Embedded Systems (ENG604)
This course focuses on the design and development of embedded systems used in consumer electronics, automotive systems, and industrial automation. Topics include microcontroller architectures, real-time operating systems, device drivers, and hardware-software integration. Students work on projects involving IoT devices and smart sensors.
Cloud Computing (ENG605)
Cloud computing has revolutionized how businesses store and process data. This course covers cloud architecture models, virtualization technologies, and service delivery models such as IaaS, PaaS, and SaaS. Students gain hands-on experience with platforms like AWS and Azure, learning to deploy scalable applications in cloud environments.
Distributed Systems (ENG606)
Distributed systems are composed of multiple interconnected computers that communicate and coordinate actions without centralized control. This course explores concepts such as distributed consensus protocols, fault tolerance, load balancing, and network security. Students design and implement distributed applications using frameworks like Apache Kafka and Hadoop.
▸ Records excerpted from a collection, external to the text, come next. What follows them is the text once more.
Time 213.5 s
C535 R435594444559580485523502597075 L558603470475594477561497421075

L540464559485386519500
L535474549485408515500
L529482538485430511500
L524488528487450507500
Project-Based Learning Philosophy
Our department believes in the power of experiential learning to foster deep understanding and practical skills. Project-based learning is integrated throughout the curriculum, starting from early semesters with small-scale assignments and culminating in comprehensive capstone projects during the final year.
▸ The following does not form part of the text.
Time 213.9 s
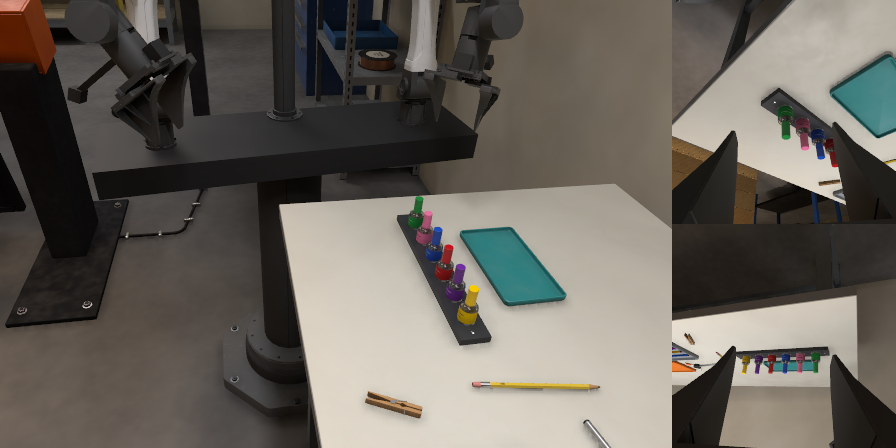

Mini-projects are assigned at regular intervals throughout each semester, allowing students to apply theoretical concepts in real-world scenarios. These projects encourage collaboration, critical thinking, and creativity while providing feedback from both peers and instructors.
The final-year thesis or capstone project is a major component of the program. Students select a research topic aligned with their specialization, identify a faculty mentor, and conduct independent research over the course of two semesters. The project culminates in a formal presentation and report submission, showcasing innovation and technical proficiency.
Faculty members guide students through the entire process, from defining research questions to analyzing results and presenting findings. Regular meetings ensure progress tracking and support for challenges encountered during research. The final evaluation includes oral defense, written documentation, and peer review components.